The Glazer family will retain a controlling share in the Reds and no figures 
are given for how many shares will be offered and at what price.
The report says the money raised will be used to reduce the club's £423.3m 
debt. United describe themselves as 'an emerging growth' company and say that 
Red Football Shareholder Limited - the company through which they conduct their 
business - will become a 'wholly-owned subsidiary of Manchester United Ltd an 
exempted newly-formed company with limited liability formed under the laws of 
the 'Cayman Islands'.
The document refers to the club's '659 million followers' based on a survey 
they paid for which asked people who their favourite football team was.
It describes United as 'one of the most popular and successful sports teams in 
the world' and estimates a cumulative audience of more than 4bn watched their 
matches last season.
And it says: "We intend to use all of our net proceeds from this offering to 
reduce our indebtedness."
The prospectus also claims more than five million United products were sold in 
the last year including more than two million shirts. It points out that 
United's facebook page has 26 million connections compared to the New York 
Yankees' 5.8m and the Dallas Cowboys 4.9m and highlights a commercial revenue 
of £103.4m from the year ending June 30, 2011.
Under the 'risks' section the Reds highlight competition for key players and 
increases in operating costs.
They add: "Although we are currently profitable and growing there can be no 
assurance that we continue to be profitable or grow our profitability at the 
same rate in future or at all."
The report also points out that a successor to Sir Alex Ferguson may not be as 
successful and adds that Champions League football and the money it brings 
'cannot be guaranteed'.
It also warns that the Uefa Financial Fair Play Rules 'could negatively affect 
our business ... and the performance of our first team'. 

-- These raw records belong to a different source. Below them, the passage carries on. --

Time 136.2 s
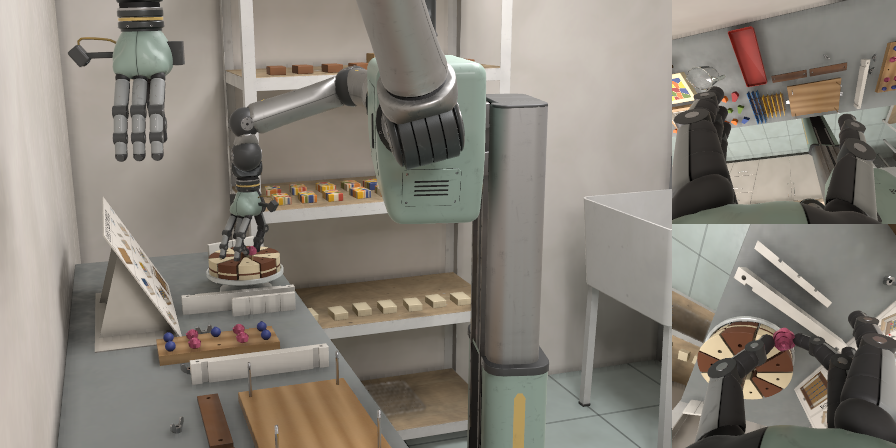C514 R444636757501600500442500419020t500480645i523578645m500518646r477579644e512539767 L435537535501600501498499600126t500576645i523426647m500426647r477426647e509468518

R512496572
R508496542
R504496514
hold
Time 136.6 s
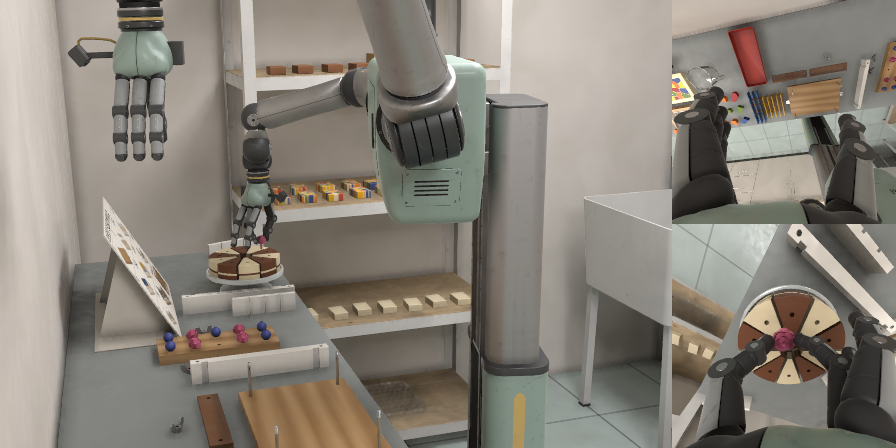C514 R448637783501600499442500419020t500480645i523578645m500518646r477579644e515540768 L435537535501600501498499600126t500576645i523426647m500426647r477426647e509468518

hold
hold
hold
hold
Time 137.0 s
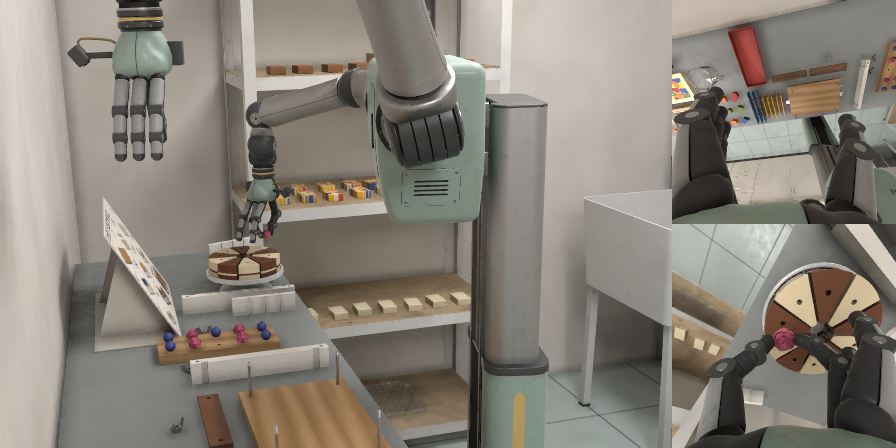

In what could be seen as a veiled dig at big spending neighbours Manchester 
City the document also states: 'Despite the adoption of the Uefa financial fair 
play initiative, a set of financial monitoring rules on clubs participating in 
the Champions League and Europa League, European and Premier League football 
clubs are spending substantial sums on transfer fees and player salaries.'
As of March 31 the Reds were £423.3m in debt and the prospectus acknowledges 
that this could increase the risk that they 'may be unable to generate cash 
sufficient to pay amounts due in respect of our indebtedness'.

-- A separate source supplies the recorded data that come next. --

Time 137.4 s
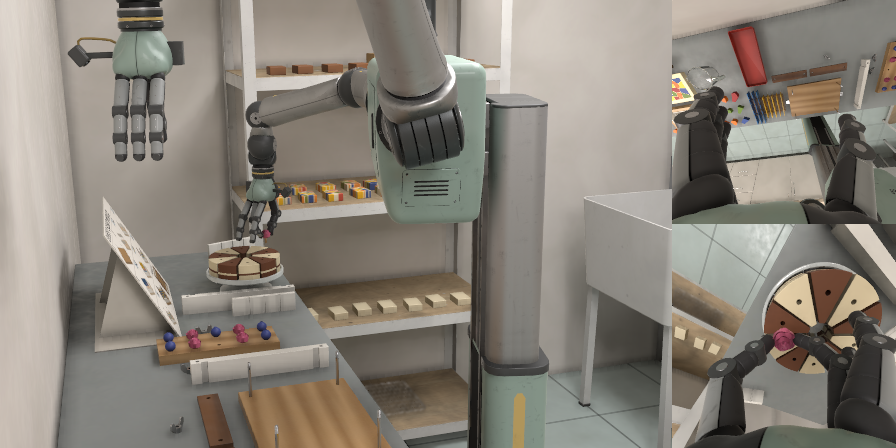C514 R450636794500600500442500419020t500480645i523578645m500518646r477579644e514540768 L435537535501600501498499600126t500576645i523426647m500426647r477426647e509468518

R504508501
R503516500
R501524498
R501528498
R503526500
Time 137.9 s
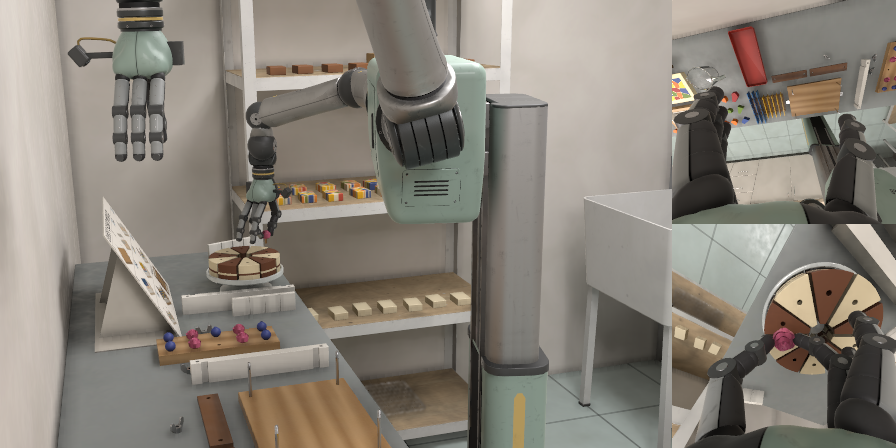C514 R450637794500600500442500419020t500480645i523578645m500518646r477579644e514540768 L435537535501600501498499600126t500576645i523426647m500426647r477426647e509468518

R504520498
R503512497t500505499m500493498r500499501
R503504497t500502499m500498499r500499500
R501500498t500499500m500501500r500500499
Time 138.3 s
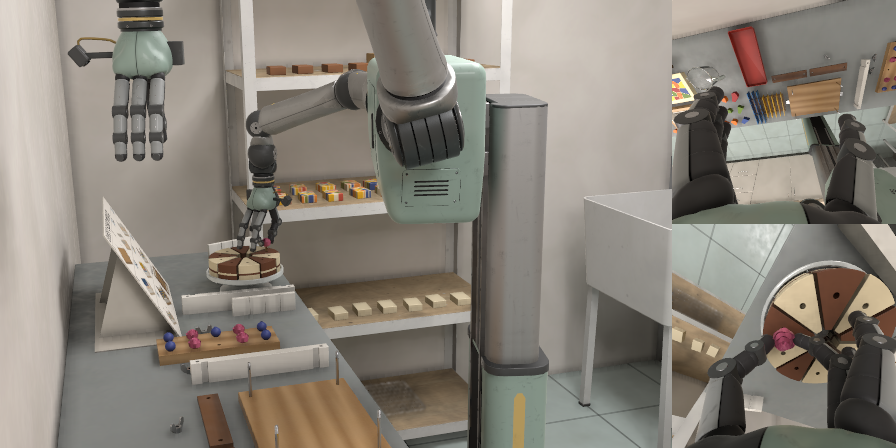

The report also says it states that the club's 'indebtedness could aversely 
affect our financial health and competitive position and adds that it may limit 
their ability to pay dividends and 'increase our vulnerability to general 
adverse economic and industry conditions'.
It also appears to acknowledge the impact the debt may have on improving the 
playing staff stating money may have to pay for the debt 'thereby reducing the 
availability of our cash flow to fund the hiring and retention of players' and 
'affect our ability to compete for players and coaching staff'.
The document also lists having to sell assets as a risk and the possibility the 
club may have to enter into 'leaseback transactions'.
United say they do not plan to pay dividends on their Class A shares and warns 
interested buyers that a return on their investments will depend on the share 
price performance.
The prospectus also reveals the company was incorporated in the Cayman Islands 
on April 30. It adds that upon completion of the offering the principal 
shareholders will continue to be the Glazer family, who have owned the club 
since 2005.
In a revelation that is sure to anger fans the report discloses that Manchester 
United Limited (UK), granted loans of £1.7m each to the six descendants of 
Malcolm Glazer worth a total of £10m for 'general personal purposes'.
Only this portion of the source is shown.